Scherm has always considered the training of the next generation of scientists as one of his most important responsibilities. He has served as major or co-major professor of 14 MS and 8 PhD students, and he has mentored six postdocs and five visiting scientists to date. Many of his former students won prestigious national-level awards (such as the APS Tarleton Fellowship, the Graduate Student Teaching Award from the National Association of Colleges and Teachers of Agriculture, or invitations to present at APS Melhus Graduate Student Symposia) and now occupy leadership positions in academia, industry, and Extension. Scherm served as his department's graduate coordinator between 2008 and 2014 and was presented with the UGA Graduate School's Excellence in Mentoring Award in 2016, a recognition given only every other year. Most recently, he took the lead in establishing UGA's interdisciplinary graduate certificate program in Agricultural Data Science, for which he currently serves as the coordinator. The purpose of this unique program is to produce graduates capable of bridging the gap between the generation, analysis, and interpretation of big data in the agri-food sciences.

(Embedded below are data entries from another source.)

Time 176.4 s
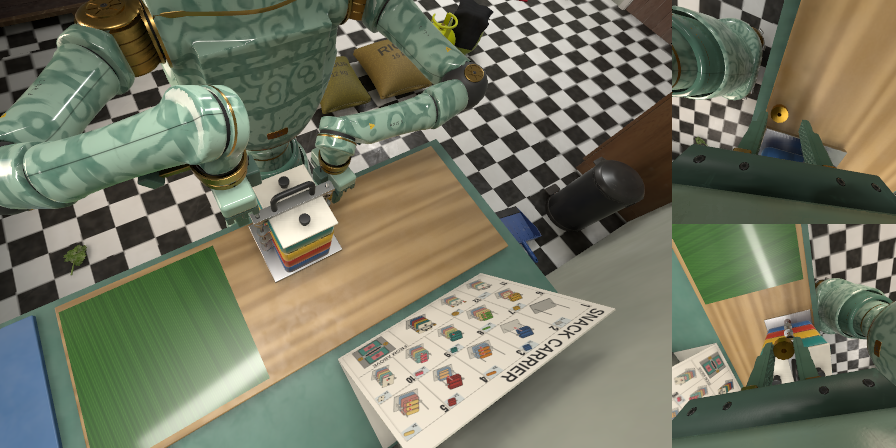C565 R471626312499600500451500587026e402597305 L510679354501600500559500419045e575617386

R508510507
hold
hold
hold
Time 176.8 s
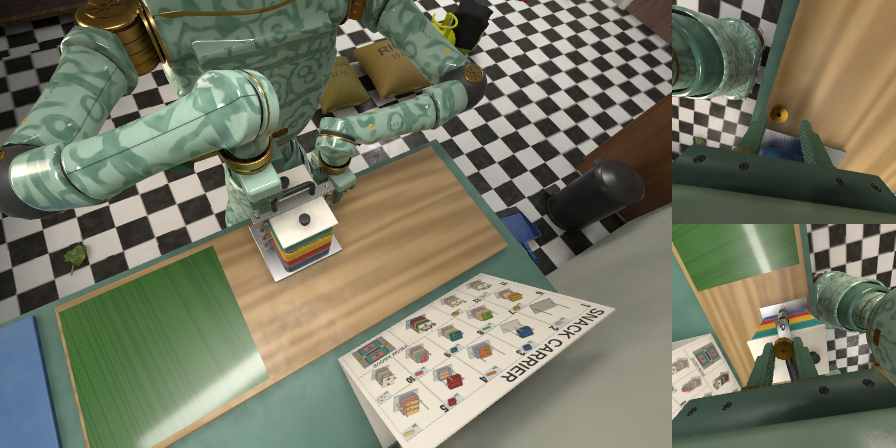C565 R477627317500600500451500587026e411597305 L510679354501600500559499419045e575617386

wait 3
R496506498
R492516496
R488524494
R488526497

Since 2010, much of Scherm's efforts have been devoted to administrative duties for his college and department. He served as the assistant dean for research in the College of Agricultural & Environmental Sciences between 2010 and 2017, and as the head of the Department of Plant Pathology since July 2016. Under his leadership as department head, 11 new faculty members have been added and the number of graduate students has reached an all-time high of 53, as of fall semester 2019. The UGA Department of Plant Pathology is now recognized internationally for its comprehensive and integrative research and outreach portfolio, spanning basic, translational, and applied programs. Scherm continues to collaborate in the area of fruit crop pathology on disease problems such as downy mildew of grape and orange cane blotch of blackberry, which has resulted in his co-authorship of 10 journal articles in 2019 alone.

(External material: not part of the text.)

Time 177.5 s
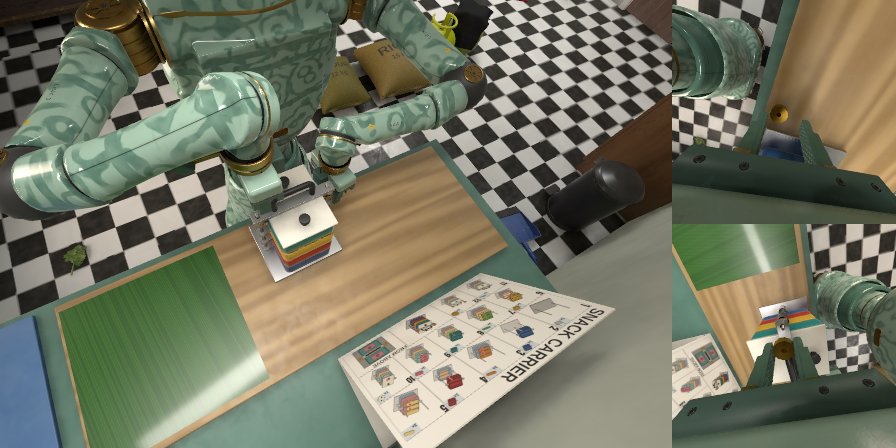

Scherm has tirelessly and enthusiastically provided service and leadership to the plant pathology community and to APS. He has been a career-long member of the APS Epidemiology Committee, which he chaired in 1997-98. In addition, he served on seven other APS-standing or ad-hoc committees and is currently a member of the APS Journals Task Force. He has been on 15 grant panels and has reviewed grant proposals for 17 different funding agencies and manuscripts for 92 different journals and publishers, ranging from Acta Horticulturae to World Mycotoxin Journal. He has served in editorial roles for five academic journals, including Plant Disease (associate editor) and Phytopathology (associate and senior editor). In January 2018, he accepted the position of editor-in-chief of APS flagship journal Phytopathology. His editorial board has overseen a record number of submissions (497 in 2018) and an all-time high of journal pages published per year (more than 2,000 pages by the end of 2019), all while significantly reducing time to first decision (now consistently less than 30 days), an important component of author satisfaction.